The problem under consideration is that of two-dimensional gravity waves in water generated by a surface disturbance which oscillates with frequency Ω/2π and moves with constant rectilinear velocity U over the free water surface. The present treatment may be regarded as a generalization of a previous paper by De Prima and Wu (Ref. 1) who treated the surface waves due to a disturbance which has only the rectilinear motion. It was pointed out in Ref. 1 that the dispersive effect, not the viscous effect, plays the significant role in producing the final stationary wave configuration, and the detailed dispersion phenomenon clearly exhibits itself through the formulation of a corresponding initial value problem. Following this viewpoint, the present problem is again formulated first as an initial value problem in which the surface disturbance starts to act at a certain time instant and maintains the prescribed motion thereafter. If at any finite time instant the boundary condition is imposed that the resulting disturbance vanishes at infinite distance (because of the finite wave velocity), then the limiting solution, with the time oscillating term factored out, is mathematically determinate as the time tends to infinity and also automatically has the desired physical properties. From the associated physical constants of this problem, namely Ω, U, and the gravity constant g, a nondimensional parameter of importance is found to be a = 4ΩU/g.

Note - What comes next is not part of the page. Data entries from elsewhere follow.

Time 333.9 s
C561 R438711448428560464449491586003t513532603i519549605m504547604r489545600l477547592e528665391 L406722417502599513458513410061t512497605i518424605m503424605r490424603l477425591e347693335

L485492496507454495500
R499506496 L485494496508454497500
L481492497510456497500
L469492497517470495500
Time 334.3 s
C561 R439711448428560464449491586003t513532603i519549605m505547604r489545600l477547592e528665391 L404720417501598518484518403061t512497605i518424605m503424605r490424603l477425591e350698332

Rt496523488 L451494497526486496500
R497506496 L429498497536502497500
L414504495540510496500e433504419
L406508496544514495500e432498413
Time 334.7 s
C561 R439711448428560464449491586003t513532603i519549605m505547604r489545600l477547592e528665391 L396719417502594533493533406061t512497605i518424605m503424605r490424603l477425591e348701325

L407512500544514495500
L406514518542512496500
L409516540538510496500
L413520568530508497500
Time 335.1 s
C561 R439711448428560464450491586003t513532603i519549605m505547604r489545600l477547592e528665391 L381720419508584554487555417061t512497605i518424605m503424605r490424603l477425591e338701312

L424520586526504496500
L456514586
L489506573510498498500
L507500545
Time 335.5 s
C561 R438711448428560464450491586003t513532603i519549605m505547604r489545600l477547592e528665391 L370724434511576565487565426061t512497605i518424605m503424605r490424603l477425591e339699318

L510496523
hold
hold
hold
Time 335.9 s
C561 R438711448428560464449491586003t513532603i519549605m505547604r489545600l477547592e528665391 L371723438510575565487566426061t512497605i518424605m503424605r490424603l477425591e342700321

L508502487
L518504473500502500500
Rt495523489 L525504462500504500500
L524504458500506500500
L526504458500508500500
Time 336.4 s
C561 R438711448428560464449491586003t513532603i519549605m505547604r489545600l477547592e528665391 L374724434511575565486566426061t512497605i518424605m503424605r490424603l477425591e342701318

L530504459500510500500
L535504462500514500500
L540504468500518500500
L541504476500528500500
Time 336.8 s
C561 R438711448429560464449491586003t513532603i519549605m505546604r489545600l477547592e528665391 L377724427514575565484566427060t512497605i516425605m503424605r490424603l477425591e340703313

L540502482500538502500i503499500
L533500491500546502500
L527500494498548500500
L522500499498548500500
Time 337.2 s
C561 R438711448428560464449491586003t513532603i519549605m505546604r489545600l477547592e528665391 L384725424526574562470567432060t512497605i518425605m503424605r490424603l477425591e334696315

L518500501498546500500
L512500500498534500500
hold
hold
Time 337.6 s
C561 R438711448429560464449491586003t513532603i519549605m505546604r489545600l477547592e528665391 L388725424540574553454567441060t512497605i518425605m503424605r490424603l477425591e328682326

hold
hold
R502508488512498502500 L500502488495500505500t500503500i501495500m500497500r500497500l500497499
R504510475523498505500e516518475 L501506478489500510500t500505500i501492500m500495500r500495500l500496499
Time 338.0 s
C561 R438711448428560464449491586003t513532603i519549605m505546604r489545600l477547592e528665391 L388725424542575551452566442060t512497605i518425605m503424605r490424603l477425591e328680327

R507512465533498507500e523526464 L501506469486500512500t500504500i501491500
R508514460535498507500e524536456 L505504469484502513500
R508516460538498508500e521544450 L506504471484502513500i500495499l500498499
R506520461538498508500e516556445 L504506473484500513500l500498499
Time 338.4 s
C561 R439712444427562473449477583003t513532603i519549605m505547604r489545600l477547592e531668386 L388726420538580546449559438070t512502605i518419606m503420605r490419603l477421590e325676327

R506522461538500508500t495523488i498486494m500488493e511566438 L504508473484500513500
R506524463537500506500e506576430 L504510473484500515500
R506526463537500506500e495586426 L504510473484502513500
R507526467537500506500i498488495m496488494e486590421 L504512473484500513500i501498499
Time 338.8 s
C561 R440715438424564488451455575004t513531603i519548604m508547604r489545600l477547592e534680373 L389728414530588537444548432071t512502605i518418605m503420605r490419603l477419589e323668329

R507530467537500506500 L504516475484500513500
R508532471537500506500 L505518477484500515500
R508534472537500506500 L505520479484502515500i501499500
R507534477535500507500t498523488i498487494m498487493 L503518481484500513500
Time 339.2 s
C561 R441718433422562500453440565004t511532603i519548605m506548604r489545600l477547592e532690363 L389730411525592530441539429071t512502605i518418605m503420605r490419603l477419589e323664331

The asymptotic solution for large time shows that the space distribution of the wave trains are different for 0 < a < 1 and a> 1. For 0 < a < 1 and time large, the solution shows that there are three wave trains in the downstream and one wave in the upstream of the disturbance. For a > 1, two of these waves are suppressed, leaving two waves in the downstream. At a = 1, a kind of "resonance" phenomenon results in which the amplitude and the extent in space of one particular wave both increase with time at a rate proportional to t^(1/2). Two other special cases: (1) Ω → 0 and U > 0, (2) U = 0, Ω > 0 are also discussed; in these cases the solution reduces to known results.

Additional Information

Office of Naval Research, Department of the Navy, Contract Nonr-220(28). Approved by M.S. Plesset.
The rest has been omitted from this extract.